Sessionization with Event-Based Windows
Sessionization, a special case of event-based windows, is a feature often used to analyze click streams, such as identifying web browsing sessions from recorded web clicks.
In Vertica, given an input clickstream table, where each row records a Web page click made by a particular user (or IP address), the sessionization computation attempts to identify Web browsing sessions from the recorded clicks by grouping the clicks from each user based on the time-intervals between the clicks. If two clicks from the same user are made too far apart in time, as defined by a time-out threshold, the clicks are treated as though they are from two different browsing sessions.
Example Schema
The examples in this topic use the following WebClicks schema to represent a simple clickstream table:
CREATE TABLE WebClicks(userId INT, timestamp TIMESTAMP); INSERT INTO WebClicks VALUES (1, '2009-12-08 3:00:00 pm'); INSERT INTO WebClicks VALUES (1, '2009-12-08 3:00:25 pm'); INSERT INTO WebClicks VALUES (1, '2009-12-08 3:00:45 pm'); INSERT INTO WebClicks VALUES (1, '2009-12-08 3:01:45 pm'); INSERT INTO WebClicks VALUES (2, '2009-12-08 3:02:45 pm'); INSERT INTO WebClicks VALUES (2, '2009-12-08 3:02:55 pm'); INSERT INTO WebClicks VALUES (2, '2009-12-08 3:03:55 pm'); COMMIT;
The input table WebClicks
contains the following rows:
=> SELECT * FROM WebClicks; userId | timestamp --------+--------------------- 1 | 2009-12-08 15:00:00 1 | 2009-12-08 15:00:25 1 | 2009-12-08 15:00:45 1 | 2009-12-08 15:01:45 2 | 2009-12-08 15:02:45 2 | 2009-12-08 15:02:55 2 | 2009-12-08 15:03:55 (7 rows)
In the following query, sessionization performs computation on the SELECT list columns, showing the difference between the current and previous timestamp value using LAG()
. It evaluates to true and increments the window ID when the difference is greater than 30 seconds.
=> SELECT userId, timestamp, CONDITIONAL_TRUE_EVENT(timestamp - LAG(timestamp) > '30 seconds') OVER(PARTITION BY userId ORDER BY timestamp) AS session FROM WebClicks; userId | timestamp | session --------+---------------------+--------- 1 | 2009-12-08 15:00:00 | 0 1 | 2009-12-08 15:00:25 | 0 1 | 2009-12-08 15:00:45 | 0 1 | 2009-12-08 15:01:45 | 1 2 | 2009-12-08 15:02:45 | 0 2 | 2009-12-08 15:02:55 | 0 2 | 2009-12-08 15:03:55 | 1 (7 rows)

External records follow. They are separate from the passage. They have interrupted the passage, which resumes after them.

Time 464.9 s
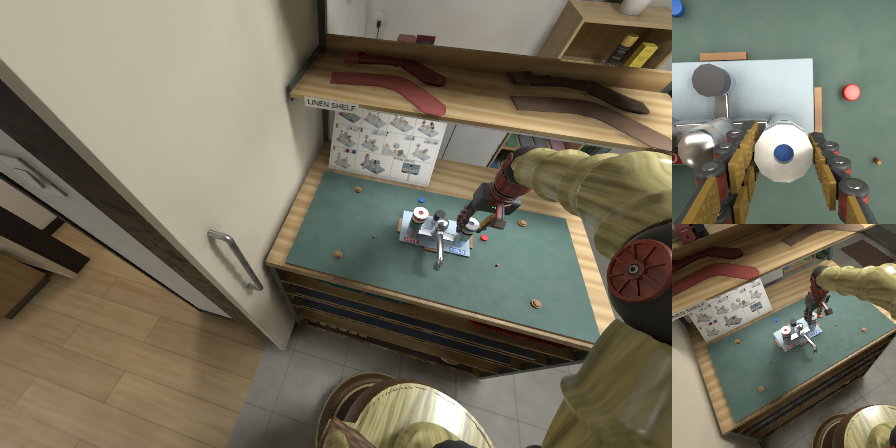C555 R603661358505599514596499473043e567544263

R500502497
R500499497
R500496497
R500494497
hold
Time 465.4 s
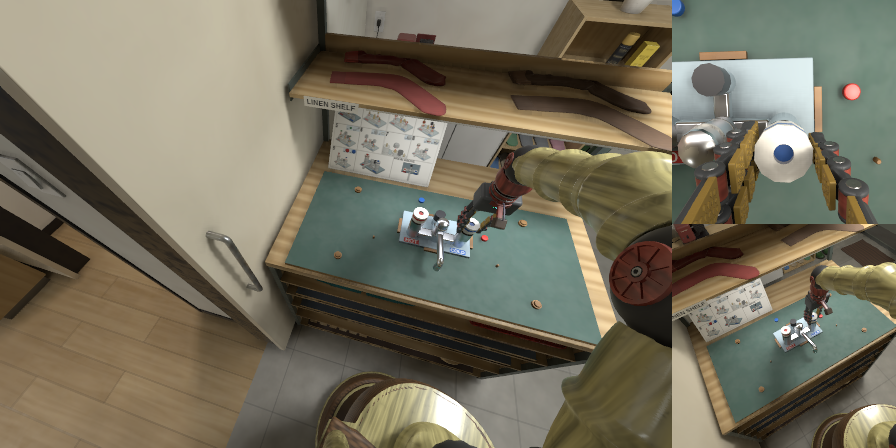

In the output, the session column contains the window ID from the CONDITIONAL_TRUE_EVENT function. The window ID evaluates to true on row 4 (timestamp 15:01:45), and the ID that follows row 4 is zero because it is the start of a new partition (for user ID 2), and that row does not evaluate to true until the last line in the output.
You might want to give users different time-out thresholds. For example, one user might have a slower network connection or be multi-tasking, while another user might have a faster connection and be focused on a single Web site, doing a single task.
To compute an adaptive time-out threshold based on the last 2 clicks, use CONDITIONAL_TRUE_EVENT with LAG to return the average time between the last 2 clicks with a grace period of 3 seconds:
=> SELECT userId, timestamp, CONDITIONAL_TRUE_EVENT(timestamp - LAG(timestamp) > (LAG(timestamp, 1) - LAG(timestamp, 3)) / 2 + '3 seconds') OVER(PARTITION BY userId ORDER BY timestamp) AS session FROM WebClicks; userId | timestamp | session --------+---------------------+--------- 2 | 2009-12-08 15:02:45 | 0 2 | 2009-12-08 15:02:55 | 0 2 | 2009-12-08 15:03:55 | 0 1 | 2009-12-08 15:00:00 | 0 1 | 2009-12-08 15:00:25 | 0 1 | 2009-12-08 15:00:45 | 0 1 | 2009-12-08 15:01:45 | 1 (7 rows)
You cannot define a moving window in time series data. For example, if the query is evaluating the first row and there’s no data, it will be the current row. If you have a lag of 2, no results are returned until the third row.